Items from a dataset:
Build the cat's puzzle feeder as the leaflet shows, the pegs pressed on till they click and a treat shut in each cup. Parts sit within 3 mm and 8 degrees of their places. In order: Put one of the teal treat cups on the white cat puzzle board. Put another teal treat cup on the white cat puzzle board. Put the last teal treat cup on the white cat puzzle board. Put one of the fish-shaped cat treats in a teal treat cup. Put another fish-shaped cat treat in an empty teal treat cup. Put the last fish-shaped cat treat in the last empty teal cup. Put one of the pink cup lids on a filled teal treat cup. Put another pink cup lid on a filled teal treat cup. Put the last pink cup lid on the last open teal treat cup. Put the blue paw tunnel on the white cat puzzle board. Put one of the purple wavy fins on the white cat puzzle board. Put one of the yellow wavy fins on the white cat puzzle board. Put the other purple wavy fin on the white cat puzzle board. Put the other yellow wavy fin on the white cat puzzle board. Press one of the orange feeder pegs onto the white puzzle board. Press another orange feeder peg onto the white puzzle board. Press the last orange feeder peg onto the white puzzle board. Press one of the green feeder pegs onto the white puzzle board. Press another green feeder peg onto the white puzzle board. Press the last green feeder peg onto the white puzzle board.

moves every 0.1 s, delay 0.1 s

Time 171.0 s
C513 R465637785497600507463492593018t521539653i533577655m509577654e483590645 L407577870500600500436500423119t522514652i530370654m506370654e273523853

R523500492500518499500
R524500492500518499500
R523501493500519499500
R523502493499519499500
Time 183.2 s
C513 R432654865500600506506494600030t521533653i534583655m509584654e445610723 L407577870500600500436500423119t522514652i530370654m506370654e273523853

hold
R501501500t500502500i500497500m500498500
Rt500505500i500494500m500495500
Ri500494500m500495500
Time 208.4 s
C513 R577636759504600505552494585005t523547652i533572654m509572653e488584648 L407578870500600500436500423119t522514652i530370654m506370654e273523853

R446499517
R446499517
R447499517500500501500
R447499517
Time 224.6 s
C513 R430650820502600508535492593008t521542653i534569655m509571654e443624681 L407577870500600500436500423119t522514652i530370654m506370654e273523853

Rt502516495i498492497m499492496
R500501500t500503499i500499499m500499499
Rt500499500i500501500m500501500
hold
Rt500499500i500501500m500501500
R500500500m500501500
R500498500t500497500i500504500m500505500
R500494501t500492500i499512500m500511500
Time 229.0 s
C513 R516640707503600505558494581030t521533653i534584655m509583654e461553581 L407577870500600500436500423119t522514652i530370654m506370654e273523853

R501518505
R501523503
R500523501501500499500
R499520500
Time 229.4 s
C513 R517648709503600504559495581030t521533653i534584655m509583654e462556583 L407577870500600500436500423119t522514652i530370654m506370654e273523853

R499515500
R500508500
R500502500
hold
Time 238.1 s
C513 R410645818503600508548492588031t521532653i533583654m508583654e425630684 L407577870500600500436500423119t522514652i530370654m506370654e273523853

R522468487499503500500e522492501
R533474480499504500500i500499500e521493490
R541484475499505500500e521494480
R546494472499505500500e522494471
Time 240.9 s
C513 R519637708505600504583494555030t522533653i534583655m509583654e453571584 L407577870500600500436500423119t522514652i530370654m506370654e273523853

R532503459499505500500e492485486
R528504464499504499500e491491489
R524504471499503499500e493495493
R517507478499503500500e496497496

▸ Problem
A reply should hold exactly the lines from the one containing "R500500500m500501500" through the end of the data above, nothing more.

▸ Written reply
R500500500m500501500
R500498500t500497500i500504500m500505500
R500494501t500492500i499512500m500511500
Time 229.0 s
C513 R516640707503600505558494581030t521533653i534584655m509583654e461553581 L407577870500600500436500423119t522514652i530370654m506370654e273523853

R501518505
R501523503
R500523501501500499500
R499520500
Time 229.4 s
C513 R517648709503600504559495581030t521533653i534584655m509583654e462556583 L407577870500600500436500423119t522514652i530370654m506370654e273523853

R499515500
R500508500
R500502500
hold
Time 238.1 s
C513 R410645818503600508548492588031t521532653i533583654m508583654e425630684 L407577870500600500436500423119t522514652i530370654m506370654e273523853

R522468487499503500500e522492501
R533474480499504500500i500499500e521493490
R541484475499505500500e521494480
R546494472499505500500e522494471
Time 240.9 s
C513 R519637708505600504583494555030t522533653i534583655m509583654e453571584 L407577870500600500436500423119t522514652i530370654m506370654e273523853

R532503459499505500500e492485486
R528504464499504499500e491491489
R524504471499503499500e493495493
R517507478499503500500e496497496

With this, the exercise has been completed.